WINSTON-SALEM, N.C., Oct. 29, 2025 — Scientists at Wake Forest University School of Medicine , in collaboration with researchers at Weill Cornell Medicine, have made a breakthrough in understanding why many cancer patients develop nerve damage after chemotherapy. Their new study reveals that a stress response inside certain immune cells can trigger this debilitating side effect. This discovery could open the door to new ways to prevent or treat nerve damage in cancer patients.
The study was published online today in Science Translational Medicine .
Chemotherapy-induced peripheral neuropathy is a common and often severe side effect of cancer treatment, especially with drugs like paclitaxel. It can cause tingling, numbness and pain in the hands and feet, sometimes forcing patients to stop life-saving treatment early. Up to half of all patients receiving chemotherapy may experience this condition, but until now, the exact cause has remained a mystery.
To better understand this nerve toxicity that could be painful, scientists used a well-established mouse model that closely reflects the nerve problems experienced by people undergoing cancer treatment. This model allowed researchers to observe how a specific immune cell pathway, known as IRE1α, contributes to triggering inflammation that led to neurotoxicity and pain. By blocking the IRE1α pathway in the immune cells of these mice, either through genetic techniques or with an IRE1a inhibitor, the team was able to prevent the development of nerve damage, pain and toxic inflammation.
The researchers also studied a group of patients from Atrium Health Wake Forest Baptist's National Cancer Institute-designated Comprehensive Cancer Center . The patients were receiving chemotherapy for gynecological cancers, collecting blood samples before and after treatment to measure IRE1α activity in their immune cells. They found that patients with higher IRE1α activation were more likely to develop severe neuropathy due to chemotherapy, directly linking the mouse model findings to patient outcomes.
Key Findings
- Chemotherapy activates a stress sensor (IRE1α) in immune cells, triggering inflammation and nerve damage.
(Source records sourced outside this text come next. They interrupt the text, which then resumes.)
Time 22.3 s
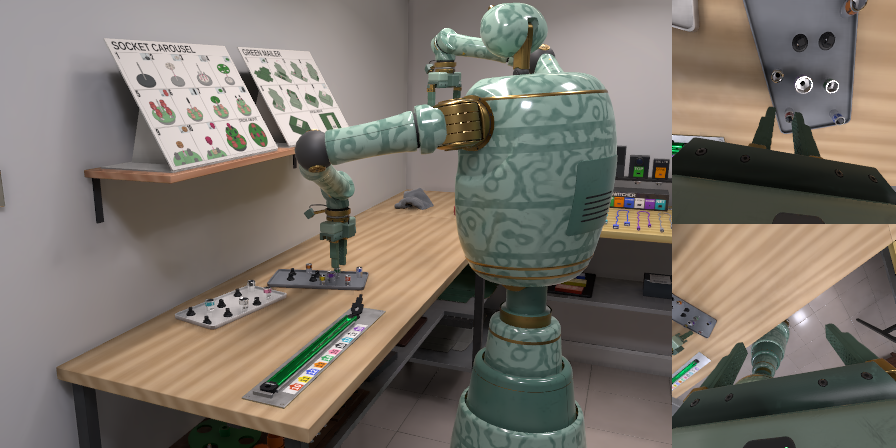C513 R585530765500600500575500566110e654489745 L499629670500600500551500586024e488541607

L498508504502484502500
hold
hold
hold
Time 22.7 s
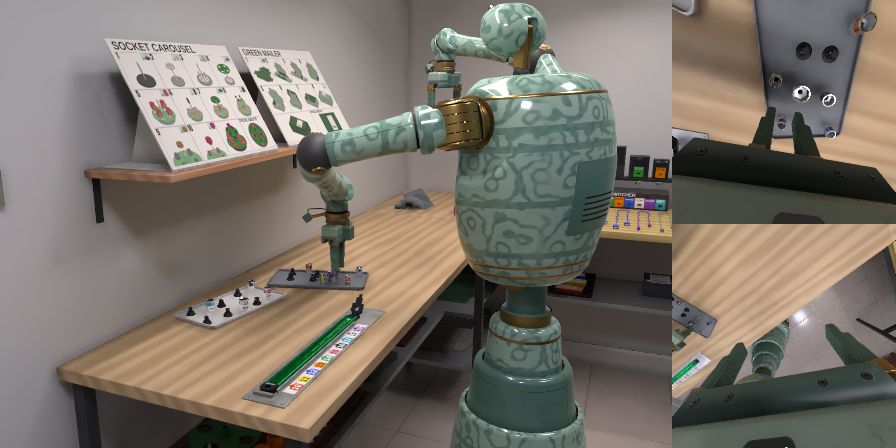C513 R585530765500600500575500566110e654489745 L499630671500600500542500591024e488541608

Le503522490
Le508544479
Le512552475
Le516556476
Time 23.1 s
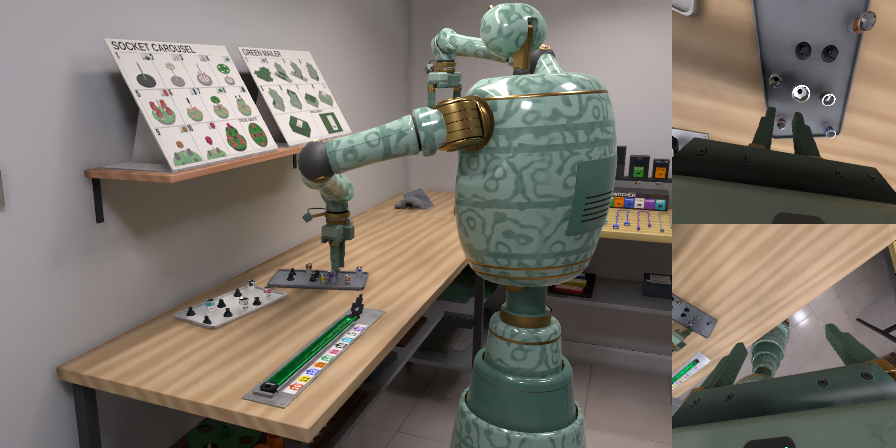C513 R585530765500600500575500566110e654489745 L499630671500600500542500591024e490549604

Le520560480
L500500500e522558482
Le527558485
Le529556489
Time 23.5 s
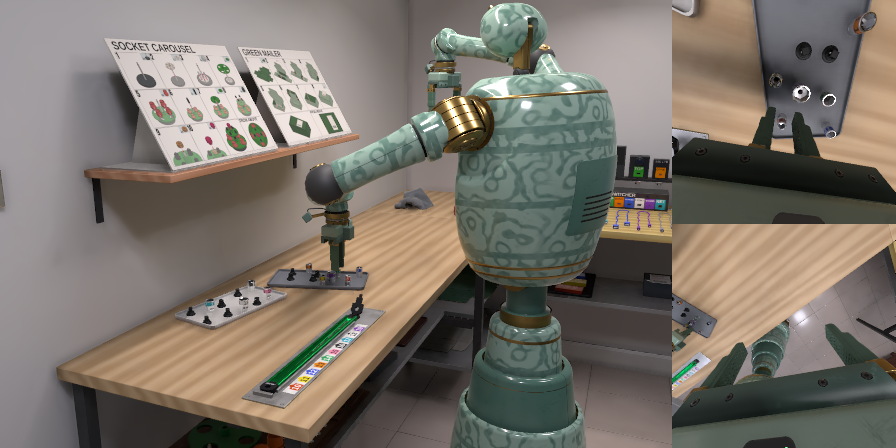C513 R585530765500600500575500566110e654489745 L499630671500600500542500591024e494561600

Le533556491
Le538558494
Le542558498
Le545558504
- Blocking this sensor in mice prevented nerve pain and damage, suggesting a new treatment target.
- In patients, higher activation of this stress sensor in blood cells was linked to more severe nerve symptoms and also to the initiation of neuropathy symptoms.
"Our research shows that a stress response inside immune cells is a key contributor to chemotherapy-induced neuropathy that could be painful and debilitating. By targeting this pathway, we may be able to protect patients from one of the most challenging side effects of cancer treatment," said E. Alfonso Romero-Sandoval , M.D., Ph.D., professor of anesthesiology at Wake Forest University School of Medicine and the study's corresponding author. "Our study opens the opportunity to further explore if this pathway could be used to predict what patients will develop this condition and therefore could help clinicians implement patient-tailored treatments," Romero-Sandoval said.
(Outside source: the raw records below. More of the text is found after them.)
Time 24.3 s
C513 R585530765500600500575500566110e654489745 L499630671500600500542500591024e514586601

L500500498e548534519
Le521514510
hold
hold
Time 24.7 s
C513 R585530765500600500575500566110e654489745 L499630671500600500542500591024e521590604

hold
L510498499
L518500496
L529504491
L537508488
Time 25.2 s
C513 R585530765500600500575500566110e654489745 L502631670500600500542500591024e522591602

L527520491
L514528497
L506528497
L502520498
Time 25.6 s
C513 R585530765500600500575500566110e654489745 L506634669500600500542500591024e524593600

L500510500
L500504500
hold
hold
The discovery could lead to new drugs that block this pathway, helping patients stay on their cancer treatment without suffering from painful side effects.
According to Romero-Sandoval, who is a member of the Atrium Health Wake Forest Baptist Comprehensive Cancer Center, this is the first study to show that the IRE1α stress sensor in immune cells is directly linked to nerve damage from chemotherapy.
The team plans to conduct larger clinical studies to confirm these findings and test whether the IRE1α pathway could be used as a biomarker for disease progression and if drugs that block this stress sensor can safely prevent or reduce nerve damage in cancer patients. They also hope to explore whether this approach could help with other types of nerve pain. Interestingly, an IRE1a inhibitor is currently in clinical trials to improve anti-cancer effects of chemotherapy, including paclitaxel.
This research was supported by the National Cancer Institute and the National Institute of Neurological Disorders and Stroke of the National Institutes of Health, as well as the U.S. Department of Defense. Additional support came from the Atrium Health Wake Forest Baptist Comprehensive Cancer Center.
Wake Forest University School of Medicine, the academic core of Advocate Health, advances cancer care through more than 1,000 clinical trials nationwide. At the heart of this work is the NCI-designated Comprehensive Cancer Center at Atrium Health Wake Forest Baptist, where members lead research and innovation as a cornerstone of progress for over 50 years.